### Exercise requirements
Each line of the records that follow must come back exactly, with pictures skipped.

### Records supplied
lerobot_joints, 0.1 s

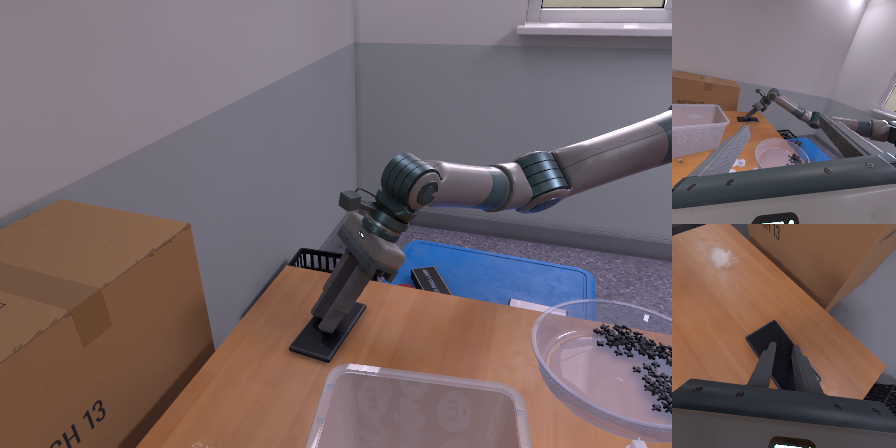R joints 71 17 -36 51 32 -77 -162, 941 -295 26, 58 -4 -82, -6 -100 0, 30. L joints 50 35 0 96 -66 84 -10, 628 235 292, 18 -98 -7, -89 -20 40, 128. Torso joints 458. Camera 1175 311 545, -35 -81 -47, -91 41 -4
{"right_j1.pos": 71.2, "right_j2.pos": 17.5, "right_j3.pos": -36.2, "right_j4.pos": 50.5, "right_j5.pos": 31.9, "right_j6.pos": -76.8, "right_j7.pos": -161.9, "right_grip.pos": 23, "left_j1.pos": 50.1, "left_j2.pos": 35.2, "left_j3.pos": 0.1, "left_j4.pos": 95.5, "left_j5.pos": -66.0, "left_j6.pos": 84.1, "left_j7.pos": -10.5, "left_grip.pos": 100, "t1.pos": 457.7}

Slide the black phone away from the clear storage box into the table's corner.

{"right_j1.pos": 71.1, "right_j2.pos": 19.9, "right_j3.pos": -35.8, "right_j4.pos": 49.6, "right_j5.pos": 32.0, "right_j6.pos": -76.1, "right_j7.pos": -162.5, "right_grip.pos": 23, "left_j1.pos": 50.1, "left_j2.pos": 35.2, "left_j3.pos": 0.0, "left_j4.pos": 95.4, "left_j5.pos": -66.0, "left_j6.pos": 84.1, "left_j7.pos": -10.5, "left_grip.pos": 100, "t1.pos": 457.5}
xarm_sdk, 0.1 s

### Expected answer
lerobot_joints, 0.1 s

R joints 71 17 -36 51 32 -77 -162, 941 -295 26, 58 -4 -82, -6 -100 0, 30. L joints 50 35 0 96 -66 84 -10, 628 235 292, 18 -98 -7, -89 -20 40, 128. Torso joints 458. Camera 1175 311 545, -35 -81 -47, -91 41 -4
{"right_j1.pos": 71.2, "right_j2.pos": 17.5, "right_j3.pos": -36.2, "right_j4.pos": 50.5, "right_j5.pos": 31.9, "right_j6.pos": -76.8, "right_j7.pos": -161.9, "right_grip.pos": 23, "left_j1.pos": 50.1, "left_j2.pos": 35.2, "left_j3.pos": 0.1, "left_j4.pos": 95.5, "left_j5.pos": -66.0, "left_j6.pos": 84.1, "left_j7.pos": -10.5, "left_grip.pos": 100, "t1.pos": 457.7}

Slide the black phone away from the clear storage box into the table's corner.

{"right_j1.pos": 71.1, "right_j2.pos": 19.9, "right_j3.pos": -35.8, "right_j4.pos": 49.6, "right_j5.pos": 32.0, "right_j6.pos": -76.1, "right_j7.pos": -162.5, "right_grip.pos": 23, "left_j1.pos": 50.1, "left_j2.pos": 35.2, "left_j3.pos": 0.0, "left_j4.pos": 95.4, "left_j5.pos": -66.0, "left_j6.pos": 84.1, "left_j7.pos": -10.5, "left_grip.pos": 100, "t1.pos": 457.5}
xarm_sdk, 0.1 s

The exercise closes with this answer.